16 Şub 2010

SANAT


Sanat ve gerçek sanatçıya vermiş olduğum olağanüstü değer bir yana; tarafsız bakan biri olarak toplumumuzun sanata bakış açısını ve bir yandan sanata karşı olup, öte yandan bir yerinden mutlaka sanatla yaşamımızın özdeşleşmesine dair örnekler vererek ne denli vahim bir tablonun figürleri olduğumuzu açıklamak istiyorum.

Sanat neden bu kadar değersiz hale geldi? Bu sorunun cevabını bulmak için “kalem aklın dilidir” düşüncesiyle sizlerin de bu konu üzerine düşünmenizi istiyorum…


Sanat sonuna kadar bizim içindir. İç dünyamızı zenginleştiren, bizi vasıflı insan yapan değerlerden biri hiç şüphesiz sanattır. Sanat ve sanatçı kavramlarını, gerçek sanat ve sanatçı olarak düzeltmekte fayda görüyorum. Sanılanın aksine sanatçı, televizyonlarda eften püften şeylerle adından konuşturan kişiler değillerdir. Gerçek sanatçı dediğin; hayatları boyunca inandığı mesleğe emek veren, yeri geldiğinde inandığı meslek uğruna kendinden vazgeçebilen insanlardır. Sanat, yedi kola ayrılmış bir büyük devdir. İçinde yapı sanatından tutun da heykele, müziğe ve tiyatroya kadar başlı başına uzayıp giden bir cumhuriyet gibidir sanat. Bu öylesine güzel bir cumhuriyettir ki; insana farklı bir bakış açısını getirip, dünyayı ve bu dünya üzerinde yaşayan diğer insanları bir amaçta tek çatı altında toplayan olgudur. Bizi, ilkçağ insanı olduğumuz günlerden bugüne taşıyan evrensel değerlerden biri de sanat olmuştur. Ancak 21’inci yüzyıl Türkiye’si birçok değeri gerçeğinden saptırmaktaki ustalığını sanata da uygulamaktan çekinmeyerek, sanatı ve sanatçıyı değersiz hale getirdik.
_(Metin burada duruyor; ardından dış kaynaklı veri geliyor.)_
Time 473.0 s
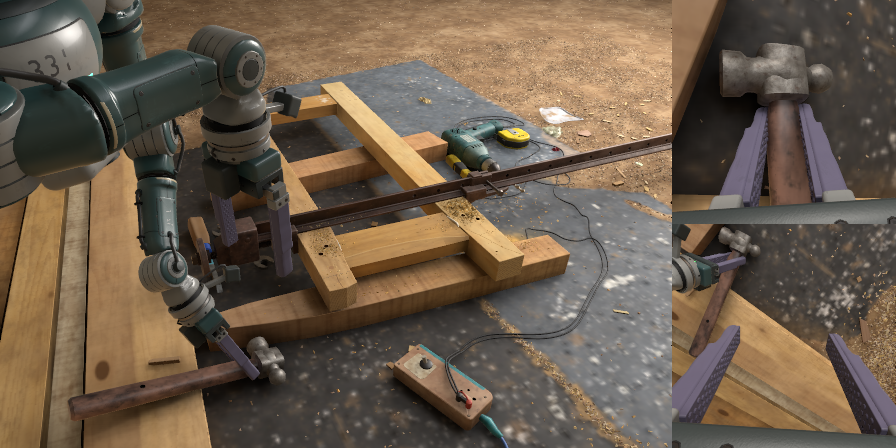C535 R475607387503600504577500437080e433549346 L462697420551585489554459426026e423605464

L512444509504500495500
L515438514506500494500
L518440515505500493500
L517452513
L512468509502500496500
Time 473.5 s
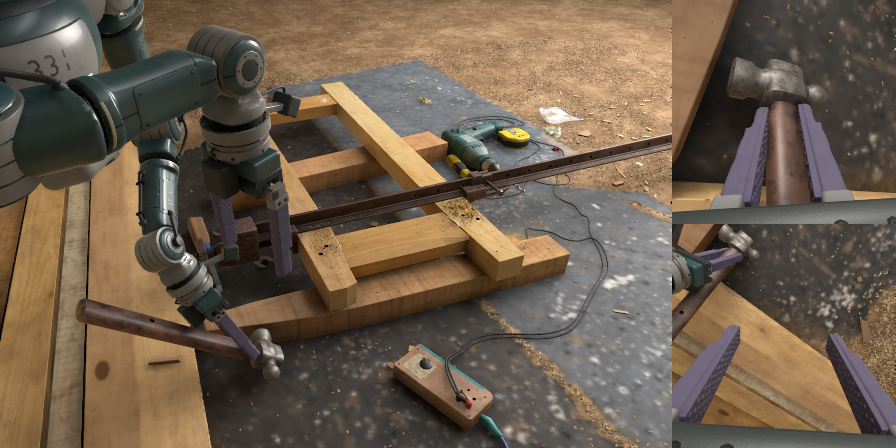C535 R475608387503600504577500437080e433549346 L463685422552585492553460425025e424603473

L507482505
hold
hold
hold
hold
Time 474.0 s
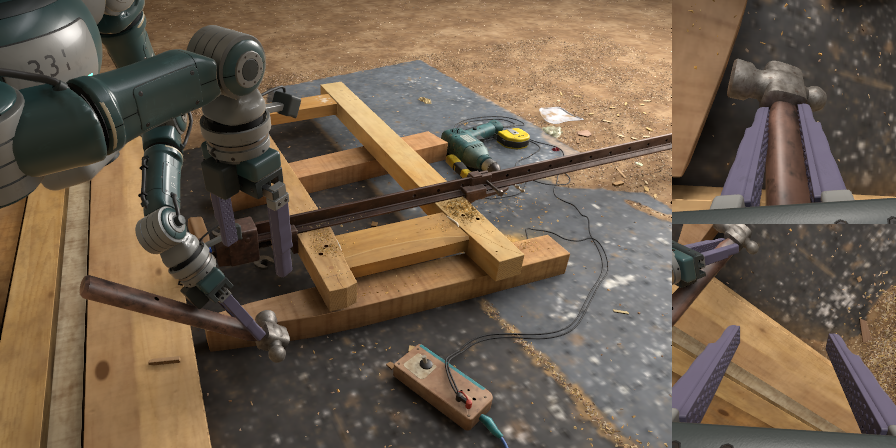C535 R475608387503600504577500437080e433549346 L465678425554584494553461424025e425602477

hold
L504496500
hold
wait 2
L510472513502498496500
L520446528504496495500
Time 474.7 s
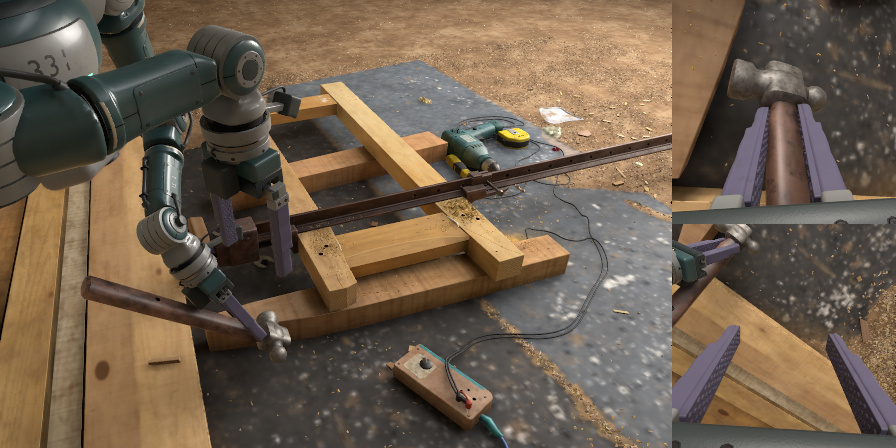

Klasik müzik çaldığında,”Kesin şu saçmalığı, nedir bu zımbırtı”deriz; ama gelin görün ki evimizin kapı zilinde Beethoven çalar. Büyük bir keyifle açarız kapıyı gelene. Operada tenor bir arya parçayı seslendirdiğinde,” Bu adam da sürekli bağırıyor, başıma ağrılar girdi.”derken; Arya parçalar, yeni cep telefonların zil seslerine girmiştir bile. Hevesli hevesli “Alo” deriz, karşı sese büyük bir mutlulukla. Tiyatroda bir oyun sahnelendiğinde hatta gişeleri bedava olduğu halde,” Ne işim olur bu deli saçmasıyla” deriz demesine ama televizyonlarda, sevdiğimiz dizilerde yılların emektar tiyatro oyuncuları oynadığında hemen sosyal iletişim siteleri üzerinden hayranı olmasını da iyi biliriz. Demek ki, teknolojiyi de ayakta tutan sanatmış!

Bu dediklerimi, harfiyle yapıyorsak bizlerde bir sorun var demektir. İşsiz sayımız çok, boş zamanlarını gidip halk kütüphanelerinde kitap okuyarak geçirebilirler. Okuyacak oldukları bir kelimenin insanın derdini, tasasını alıp götürdüğünü iyi bilen bir insanım. Ya da bir yazarın kitabını daha ucuz diye gidip korsan satıcılardan neden alırız hiç bilmem. Halbuki, o geçimini kitap yazarak kazanıyordur. Korsan satıcı 5 lira daha ucuz diye o emek veren insanların emeklerini hiçe sayarız. Buna vicdanımız nasıl el verir? Sanat, hele birçok şeyin can damarı olduğu halde bunu sanat ve sanatçıya nasıl yaparız?

Yazımı son olarak şununla bağlamak istiyorum. Bu ben de dahil, sanat ve sanatçıya gerekli olan değeri zaman kaybetmeden vermeliyiz. Cenazelerinde kortej oluşturarak, “ah ne iyi insandı. Allah rahmet eylesin” demek için değil. Daha geç kalmış değiliz. Çünkü, sanat hala başucumuzda bizi beklemekte. Sevgilerle, Medusa...(Aylin)

1 yorum:

  1. ELLERİNE SAĞLIK. GERÇEKTEN ÇOK GÜZEL BİR YAZI OLMUŞ.